Each of these cases involved legal standards, statutes, and issues which are not involved in this case.  Moreover, while “sentence” is a term that may be used in a more general sense to include probation, it is a legal term and is given its legal meaning when used in a statute unless there is a strong indication that the term was used in a general sense.  State v. Fearing, 2000 WI App 229, ¶6, 239 Wis. 2d 105, 619 N.W.2d 115.  Nothing in Wis. Stat. § 973.155(1)(a) provides a basis for concluding that the term “sentence” was used in a general sense to include probation.  As noted by the State, the purpose of § 973.155 is to ensure that a person does not serve more time than the time to which he is sentenced.  State v. Johnson, 2007 WI 107, ¶37, 304 Wis. 2d 318, 735 N.W.2d 505.  A defendant who is simply serving a term of probation is not “serving time.”  No basis therefore exists to conclude that the term “sentence” in § 973.155(1)(a) includes a term of probation. 

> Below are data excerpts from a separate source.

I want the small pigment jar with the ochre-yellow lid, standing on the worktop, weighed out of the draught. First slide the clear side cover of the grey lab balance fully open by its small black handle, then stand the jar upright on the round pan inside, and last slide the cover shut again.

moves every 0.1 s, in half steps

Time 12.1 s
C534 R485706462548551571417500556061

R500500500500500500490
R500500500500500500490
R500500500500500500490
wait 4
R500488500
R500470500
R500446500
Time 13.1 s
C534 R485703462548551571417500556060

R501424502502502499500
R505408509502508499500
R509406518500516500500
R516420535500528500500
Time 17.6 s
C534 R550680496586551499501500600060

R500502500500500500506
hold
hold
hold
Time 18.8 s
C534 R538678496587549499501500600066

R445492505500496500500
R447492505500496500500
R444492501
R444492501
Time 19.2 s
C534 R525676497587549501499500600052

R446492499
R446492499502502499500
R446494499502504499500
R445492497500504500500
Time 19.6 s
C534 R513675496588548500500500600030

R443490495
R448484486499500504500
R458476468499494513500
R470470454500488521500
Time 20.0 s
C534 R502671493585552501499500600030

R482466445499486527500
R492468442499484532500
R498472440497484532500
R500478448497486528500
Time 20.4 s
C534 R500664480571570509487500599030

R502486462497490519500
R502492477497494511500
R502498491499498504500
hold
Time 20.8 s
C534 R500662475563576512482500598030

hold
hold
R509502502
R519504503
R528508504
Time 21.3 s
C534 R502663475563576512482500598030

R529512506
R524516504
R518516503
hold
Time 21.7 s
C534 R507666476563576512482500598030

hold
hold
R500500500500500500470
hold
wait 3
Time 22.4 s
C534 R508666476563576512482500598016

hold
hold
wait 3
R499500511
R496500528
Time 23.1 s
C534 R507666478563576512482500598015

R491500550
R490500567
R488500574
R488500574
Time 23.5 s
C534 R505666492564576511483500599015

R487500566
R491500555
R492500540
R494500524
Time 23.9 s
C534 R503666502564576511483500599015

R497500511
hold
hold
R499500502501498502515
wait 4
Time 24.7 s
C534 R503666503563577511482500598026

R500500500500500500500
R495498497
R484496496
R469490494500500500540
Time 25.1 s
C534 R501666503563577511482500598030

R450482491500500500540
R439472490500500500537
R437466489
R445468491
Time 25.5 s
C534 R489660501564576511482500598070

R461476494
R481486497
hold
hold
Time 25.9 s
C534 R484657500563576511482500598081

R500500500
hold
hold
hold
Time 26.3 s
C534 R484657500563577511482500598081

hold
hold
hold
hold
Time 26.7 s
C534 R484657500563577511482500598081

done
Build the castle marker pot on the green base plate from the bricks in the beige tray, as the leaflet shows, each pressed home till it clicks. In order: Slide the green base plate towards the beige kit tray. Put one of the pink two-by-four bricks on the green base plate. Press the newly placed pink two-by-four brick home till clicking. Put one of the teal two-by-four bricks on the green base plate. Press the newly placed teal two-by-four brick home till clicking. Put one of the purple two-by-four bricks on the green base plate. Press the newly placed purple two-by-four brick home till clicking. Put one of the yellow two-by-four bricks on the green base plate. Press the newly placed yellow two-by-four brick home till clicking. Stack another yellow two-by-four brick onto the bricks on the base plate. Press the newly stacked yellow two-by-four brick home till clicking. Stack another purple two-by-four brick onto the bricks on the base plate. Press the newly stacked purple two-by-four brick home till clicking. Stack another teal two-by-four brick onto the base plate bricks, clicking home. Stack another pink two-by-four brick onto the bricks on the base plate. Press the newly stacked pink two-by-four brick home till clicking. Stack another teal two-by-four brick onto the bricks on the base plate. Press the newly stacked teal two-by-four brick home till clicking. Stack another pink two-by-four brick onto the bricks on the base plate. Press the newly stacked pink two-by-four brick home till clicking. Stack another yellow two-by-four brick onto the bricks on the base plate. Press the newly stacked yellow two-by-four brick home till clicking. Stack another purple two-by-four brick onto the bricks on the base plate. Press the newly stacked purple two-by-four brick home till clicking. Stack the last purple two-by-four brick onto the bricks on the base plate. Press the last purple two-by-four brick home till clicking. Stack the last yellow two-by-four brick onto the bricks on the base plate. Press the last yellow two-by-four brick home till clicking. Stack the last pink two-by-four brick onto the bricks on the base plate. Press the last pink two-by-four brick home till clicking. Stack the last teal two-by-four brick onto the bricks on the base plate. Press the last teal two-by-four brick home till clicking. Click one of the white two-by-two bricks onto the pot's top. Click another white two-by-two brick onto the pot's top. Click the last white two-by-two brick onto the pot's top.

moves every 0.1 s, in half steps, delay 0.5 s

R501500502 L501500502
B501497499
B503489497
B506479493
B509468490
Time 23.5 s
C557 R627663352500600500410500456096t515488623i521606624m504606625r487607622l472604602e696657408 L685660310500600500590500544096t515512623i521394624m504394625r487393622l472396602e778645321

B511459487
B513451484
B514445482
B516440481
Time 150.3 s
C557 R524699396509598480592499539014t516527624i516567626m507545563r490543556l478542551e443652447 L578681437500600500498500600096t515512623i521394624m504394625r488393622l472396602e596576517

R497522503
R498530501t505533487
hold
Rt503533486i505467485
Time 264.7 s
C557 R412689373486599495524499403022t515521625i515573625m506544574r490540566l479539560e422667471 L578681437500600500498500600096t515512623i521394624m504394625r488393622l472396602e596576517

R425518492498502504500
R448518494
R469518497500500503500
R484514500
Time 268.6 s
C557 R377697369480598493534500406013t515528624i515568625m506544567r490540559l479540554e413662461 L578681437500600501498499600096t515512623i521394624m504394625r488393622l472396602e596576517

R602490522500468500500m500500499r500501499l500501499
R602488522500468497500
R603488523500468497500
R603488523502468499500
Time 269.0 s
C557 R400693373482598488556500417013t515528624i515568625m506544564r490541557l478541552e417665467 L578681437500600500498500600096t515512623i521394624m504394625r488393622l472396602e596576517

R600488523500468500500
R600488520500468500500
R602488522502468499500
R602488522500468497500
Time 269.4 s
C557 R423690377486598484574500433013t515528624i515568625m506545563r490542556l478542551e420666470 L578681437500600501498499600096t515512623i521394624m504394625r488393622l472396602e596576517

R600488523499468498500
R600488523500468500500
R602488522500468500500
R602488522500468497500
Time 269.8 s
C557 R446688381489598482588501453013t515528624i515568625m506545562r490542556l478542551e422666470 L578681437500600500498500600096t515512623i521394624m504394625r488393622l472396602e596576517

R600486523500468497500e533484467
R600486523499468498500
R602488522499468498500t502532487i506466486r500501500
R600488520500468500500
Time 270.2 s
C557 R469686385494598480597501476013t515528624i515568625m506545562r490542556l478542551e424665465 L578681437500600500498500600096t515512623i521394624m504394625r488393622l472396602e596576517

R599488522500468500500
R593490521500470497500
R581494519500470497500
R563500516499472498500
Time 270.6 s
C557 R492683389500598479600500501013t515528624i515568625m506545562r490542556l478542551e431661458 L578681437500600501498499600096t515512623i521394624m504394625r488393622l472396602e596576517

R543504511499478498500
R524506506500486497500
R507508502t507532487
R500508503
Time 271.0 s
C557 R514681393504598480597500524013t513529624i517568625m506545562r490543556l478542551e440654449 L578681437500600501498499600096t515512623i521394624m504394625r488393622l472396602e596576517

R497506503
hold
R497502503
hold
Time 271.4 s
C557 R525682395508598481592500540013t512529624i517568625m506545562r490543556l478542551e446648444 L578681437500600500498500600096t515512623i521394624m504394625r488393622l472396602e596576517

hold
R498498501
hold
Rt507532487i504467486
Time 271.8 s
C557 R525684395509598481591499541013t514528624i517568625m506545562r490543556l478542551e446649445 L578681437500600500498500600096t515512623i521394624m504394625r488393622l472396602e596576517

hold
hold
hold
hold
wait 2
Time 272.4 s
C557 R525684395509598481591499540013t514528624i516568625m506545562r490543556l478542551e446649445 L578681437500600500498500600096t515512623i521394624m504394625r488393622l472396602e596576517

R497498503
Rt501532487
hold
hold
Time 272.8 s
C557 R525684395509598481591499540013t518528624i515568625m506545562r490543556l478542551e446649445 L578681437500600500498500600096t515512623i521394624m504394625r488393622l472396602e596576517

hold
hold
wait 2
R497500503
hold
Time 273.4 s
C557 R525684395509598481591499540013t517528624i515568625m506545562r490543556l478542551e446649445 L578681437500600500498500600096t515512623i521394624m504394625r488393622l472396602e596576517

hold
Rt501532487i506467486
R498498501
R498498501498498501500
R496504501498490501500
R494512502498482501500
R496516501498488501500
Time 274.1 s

[6]  In State v. Howard, 2001 WI App 137, ¶12, 246 Wis. 2d 475, 630 N.W.2d 244, this court stated that the defendant waived his right to directly challenge an alleged breach of a plea agreement when he failed to object to the alleged breach at the sentencing hearing.  We then reviewed the prosecutor’s alleged breach of a plea agreement within the context of the defendant’s claim that his trial counsel rendered ineffective assistance when he failed to object to the alleged breach at sentencing.  Id. 

In his postconviction motion, Pegues alleged that the prosecutor breached the plea agreement, but he did not allege that his trial counsel was ineffective for failing to object to the alleged breach.  Pegues contends that the language and holding set forth in Howard, 246 Wis. 2d 475, ¶12, regarding waiver was expressly overruled in State v. Smith, 207 Wis. 2d 258, 558 N.W.2d 379 (1997).  However, since the decision in Smith preceded the decision in Howard, this contention makes no sense.  In addition, the principle that a defendant waives his right to direct review of a prosecutor’s alleged breach of a plea agreement when he does not object at sentencing recently has been reiterated.  See, e.g., State v. Duckett, 2010 WI App 44, ¶6, 324 Wis. 2d 244, 781 N.W.2d 522.